Keadaan ini akan menyebabkan senyawa tersebut menjadi lebih mudah larut dalam air.
Swelling power dan solubility pati kacang hijau, pigeonpea, pati beras indica varietas Kaoshiung Sen 7 dan Taichung waxy, carboxymethyl starch, dan pati kacang merah juga meningkat pada setiap peningkatan suhu pengukuran (Fadzlina dkk, 2005 dan Lii dan Chang, 1981).
2.3.3.6. Amilografi pati
Dibanding pati kacang hijau, suhu gelatinisasi pati aren lebih rendah (Tabel 8). Pati kacang hijau tidak memiliki suhu puncak viskositas. Hal yang menarik ialah viskositas gel pati aren lebih tinggi dari pada gel pati kacang hijau, setelah pati tergelatinisasi dibiarkan suhu turun hingga 50 0C dan pada suhu tersebut dibiarkan selama 20 menit. Makin tua batang aren, menghasilkan pati dengan viskositas makin tinggi setelah pendinginan, yang berarti makin cocok untuk pembuatan starch noodle (SN). Suhu puncak viskositas dan viskositas yang makin tinggi setelah pendinginan, menunjukkan kaitannya dengan kandungan amilosa yang makin tinggi.

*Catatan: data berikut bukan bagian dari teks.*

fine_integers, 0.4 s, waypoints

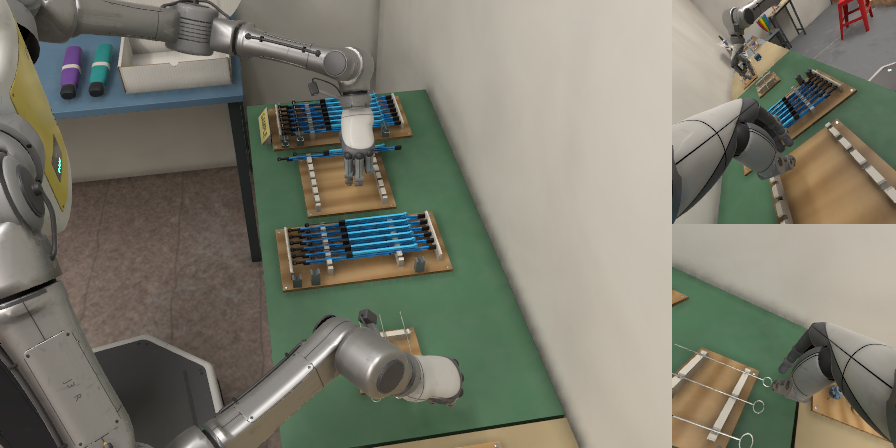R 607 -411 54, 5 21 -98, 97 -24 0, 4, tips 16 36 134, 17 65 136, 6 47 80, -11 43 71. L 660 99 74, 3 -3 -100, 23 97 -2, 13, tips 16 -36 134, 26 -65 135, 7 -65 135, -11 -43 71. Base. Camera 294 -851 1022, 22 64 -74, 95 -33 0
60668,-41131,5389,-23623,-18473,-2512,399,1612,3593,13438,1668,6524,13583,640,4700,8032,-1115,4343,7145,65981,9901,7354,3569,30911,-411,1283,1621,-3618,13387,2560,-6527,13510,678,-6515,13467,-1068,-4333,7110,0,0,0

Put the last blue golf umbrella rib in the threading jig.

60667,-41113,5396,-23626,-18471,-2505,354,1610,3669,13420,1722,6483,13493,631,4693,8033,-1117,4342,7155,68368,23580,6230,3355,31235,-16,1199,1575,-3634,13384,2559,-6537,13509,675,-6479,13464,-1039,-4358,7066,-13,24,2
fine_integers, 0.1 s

Tabel 8. Suhu gelatinisasi dan viskositas dispersi pati selama pemanasan
Fase pertumbuhan
aren
Gel Temp
(0C) Peak Temp
(0C)
Viscositas Puncak
(BU)
Viscositas 93 0C
(BU)
Viscositas 93 0C/20’
(BU)
Viscositas 50 0C
(BU)
Viscositas 50 0C/20’
(BU)
PKH 76,5 - - 310 370 800 800
FPBB 72,0 87,0 630 580 520 880 860
FPB 73,5 90,0 590 580 510 980 930
FPTB 70,5 90,0 500 495 430 980 960
Sumber: Alam, 2006.
Keterangan: Pati kacang hijau (PKH), fase pertumbuhan belum berbunga (FPBB), fase pertumbuhan berbungan (FPB) dan fase pertumbuhan telah berbungan (FPTB)

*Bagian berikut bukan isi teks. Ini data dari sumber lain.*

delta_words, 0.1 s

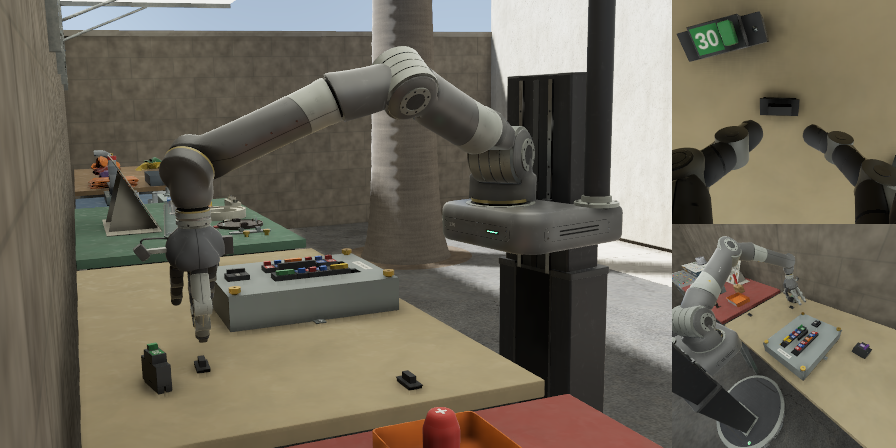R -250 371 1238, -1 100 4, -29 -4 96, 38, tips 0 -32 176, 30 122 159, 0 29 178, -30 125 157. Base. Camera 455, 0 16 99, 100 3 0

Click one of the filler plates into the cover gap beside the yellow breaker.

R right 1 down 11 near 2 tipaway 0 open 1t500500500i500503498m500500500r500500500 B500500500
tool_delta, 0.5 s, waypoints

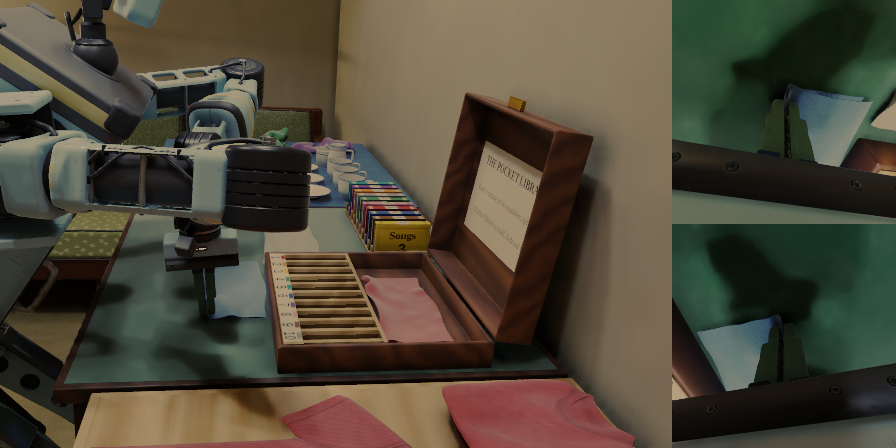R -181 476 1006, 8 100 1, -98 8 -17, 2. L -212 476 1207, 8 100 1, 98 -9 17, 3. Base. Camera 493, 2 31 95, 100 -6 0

Secara umum hasil penelitian ini menunjukkan fase pertumbuhan berpengaruh nyata hingga sangat nyata terhadap sifat fisik, kimia dan fungsional pati aren. Pati aren FPTB mengandung amilosa dengan kadar lebih tinggi daripada kadar amilosa pati aren FPBB dan FPB (Tabel 5) dan tidak berbeda nyata dengan kadar amilosa PKH. Sifat fungsional pati aren FPTB relatif hampir sama dengan PKH jika dibandingkan sifat fungsional pati aren FPBmaupun FPBB.